McCormack was living in Ohio in 1974 when he first visited Portland to help with the restoration of one of the engines, which was eventually used to power the American Freedom Train. That bicentennial train carried historical artifacts and treasures across the United States in 1975 and 1976.

McCormack ended up as the train's engineer. He resettled here in 1978.

He speaks fondly of the engines and the railroad life. He's retired now and instead of playing golf, spends his days with dozens of other volunteers tinkering on the locomotives. He said he works harder now than he did when he was employed. For every hour of running time, it takes 100 hours of maintenance to keep the engines in good condition.

"People call it romance, I call it a disease," he said. "Once you catch it, it's incurable. Without passion in your life, you have no soul."

He's spending more time these days making sure the locomotives have a new home.
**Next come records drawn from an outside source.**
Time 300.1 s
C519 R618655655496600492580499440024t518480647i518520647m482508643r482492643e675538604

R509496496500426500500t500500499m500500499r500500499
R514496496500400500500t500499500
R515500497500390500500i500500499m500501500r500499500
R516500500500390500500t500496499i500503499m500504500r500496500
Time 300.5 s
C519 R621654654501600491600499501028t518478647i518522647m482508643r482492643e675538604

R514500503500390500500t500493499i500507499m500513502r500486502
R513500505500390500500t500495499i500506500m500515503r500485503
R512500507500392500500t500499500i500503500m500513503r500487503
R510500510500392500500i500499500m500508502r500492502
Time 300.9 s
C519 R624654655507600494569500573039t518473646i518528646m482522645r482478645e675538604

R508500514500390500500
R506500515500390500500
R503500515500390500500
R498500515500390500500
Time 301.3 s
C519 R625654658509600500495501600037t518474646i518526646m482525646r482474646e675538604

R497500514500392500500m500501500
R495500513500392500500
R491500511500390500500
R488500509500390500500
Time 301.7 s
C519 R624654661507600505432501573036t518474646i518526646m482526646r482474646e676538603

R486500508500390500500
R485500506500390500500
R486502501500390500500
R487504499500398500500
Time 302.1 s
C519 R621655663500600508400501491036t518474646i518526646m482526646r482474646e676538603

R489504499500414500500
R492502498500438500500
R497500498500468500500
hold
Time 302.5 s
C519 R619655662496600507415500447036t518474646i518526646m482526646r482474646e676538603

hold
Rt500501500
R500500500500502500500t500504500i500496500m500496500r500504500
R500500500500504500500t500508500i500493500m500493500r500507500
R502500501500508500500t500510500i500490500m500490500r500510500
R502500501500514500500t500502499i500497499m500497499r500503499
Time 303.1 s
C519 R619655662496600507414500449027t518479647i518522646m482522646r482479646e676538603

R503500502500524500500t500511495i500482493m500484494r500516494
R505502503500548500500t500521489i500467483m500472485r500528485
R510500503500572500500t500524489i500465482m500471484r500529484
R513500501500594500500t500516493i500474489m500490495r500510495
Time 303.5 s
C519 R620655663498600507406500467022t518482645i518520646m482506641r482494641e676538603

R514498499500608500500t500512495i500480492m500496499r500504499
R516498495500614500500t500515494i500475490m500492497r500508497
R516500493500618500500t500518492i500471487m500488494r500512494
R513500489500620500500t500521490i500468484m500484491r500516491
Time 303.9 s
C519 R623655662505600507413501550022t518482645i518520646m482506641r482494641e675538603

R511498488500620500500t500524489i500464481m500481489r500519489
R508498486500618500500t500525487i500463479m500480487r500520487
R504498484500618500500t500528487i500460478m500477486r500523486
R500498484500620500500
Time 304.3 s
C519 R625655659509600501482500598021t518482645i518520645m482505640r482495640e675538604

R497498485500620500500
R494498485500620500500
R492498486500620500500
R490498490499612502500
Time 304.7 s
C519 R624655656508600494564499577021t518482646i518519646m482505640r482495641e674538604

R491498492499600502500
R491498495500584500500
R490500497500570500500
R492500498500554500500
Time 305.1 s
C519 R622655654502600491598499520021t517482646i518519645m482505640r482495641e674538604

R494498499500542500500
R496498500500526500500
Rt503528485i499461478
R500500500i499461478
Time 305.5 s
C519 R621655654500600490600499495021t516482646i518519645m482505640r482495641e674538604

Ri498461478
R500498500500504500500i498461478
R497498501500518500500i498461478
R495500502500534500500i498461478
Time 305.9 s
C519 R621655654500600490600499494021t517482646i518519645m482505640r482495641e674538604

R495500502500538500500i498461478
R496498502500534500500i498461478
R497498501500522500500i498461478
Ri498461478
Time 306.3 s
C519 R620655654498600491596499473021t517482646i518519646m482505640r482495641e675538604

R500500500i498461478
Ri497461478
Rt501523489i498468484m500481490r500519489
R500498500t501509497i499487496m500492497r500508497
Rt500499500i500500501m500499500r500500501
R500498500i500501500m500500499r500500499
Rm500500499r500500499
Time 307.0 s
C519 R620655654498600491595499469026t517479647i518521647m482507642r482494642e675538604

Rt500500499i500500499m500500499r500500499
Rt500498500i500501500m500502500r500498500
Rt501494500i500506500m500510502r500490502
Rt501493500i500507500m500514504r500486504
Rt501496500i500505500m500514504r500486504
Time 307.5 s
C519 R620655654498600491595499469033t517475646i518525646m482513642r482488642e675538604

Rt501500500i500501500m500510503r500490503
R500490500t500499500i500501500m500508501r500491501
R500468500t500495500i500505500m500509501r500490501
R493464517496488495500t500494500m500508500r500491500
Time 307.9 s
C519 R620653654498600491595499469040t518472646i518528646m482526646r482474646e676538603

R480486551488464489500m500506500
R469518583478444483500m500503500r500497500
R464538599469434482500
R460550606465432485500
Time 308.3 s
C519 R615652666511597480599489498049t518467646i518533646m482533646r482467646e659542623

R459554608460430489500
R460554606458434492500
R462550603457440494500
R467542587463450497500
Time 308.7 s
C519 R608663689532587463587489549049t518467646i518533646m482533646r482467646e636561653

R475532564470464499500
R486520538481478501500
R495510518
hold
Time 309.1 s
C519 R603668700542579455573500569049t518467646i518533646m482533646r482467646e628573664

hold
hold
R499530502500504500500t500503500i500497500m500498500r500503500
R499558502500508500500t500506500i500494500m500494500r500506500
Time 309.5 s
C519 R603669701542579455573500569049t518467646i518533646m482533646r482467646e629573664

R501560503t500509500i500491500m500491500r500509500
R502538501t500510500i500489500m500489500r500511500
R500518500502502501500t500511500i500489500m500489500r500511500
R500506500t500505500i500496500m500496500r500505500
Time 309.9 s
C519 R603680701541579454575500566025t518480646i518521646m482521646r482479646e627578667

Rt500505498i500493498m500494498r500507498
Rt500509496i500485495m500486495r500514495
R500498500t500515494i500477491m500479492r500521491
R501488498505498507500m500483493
It's a complicated deal that will require a land trade.

The foundation has been negotiating with the railroad for about four years on land near OMSI and was close to closing on the property when TriMet decided it needed the land for the planned eastside streetcar line. The transit agency and the foundation worked out a straight trade.

The foundation next year will get a larger piece of property to the southeast, under the Martin Luther King Jr. Boulevard viaduct, for its new roundhouse. Timing is critical, McCormack said. The foundation will have about a year after that deal is done late next year to move the locomotives.

It will be worth the effort, he said. "When you fire one of these things up, it's the closest that man has come to creating life," he said. "Each one has a personality. They're warm. They have a heartbeat.

"That's the magic that the people of Portland should have the right to experience."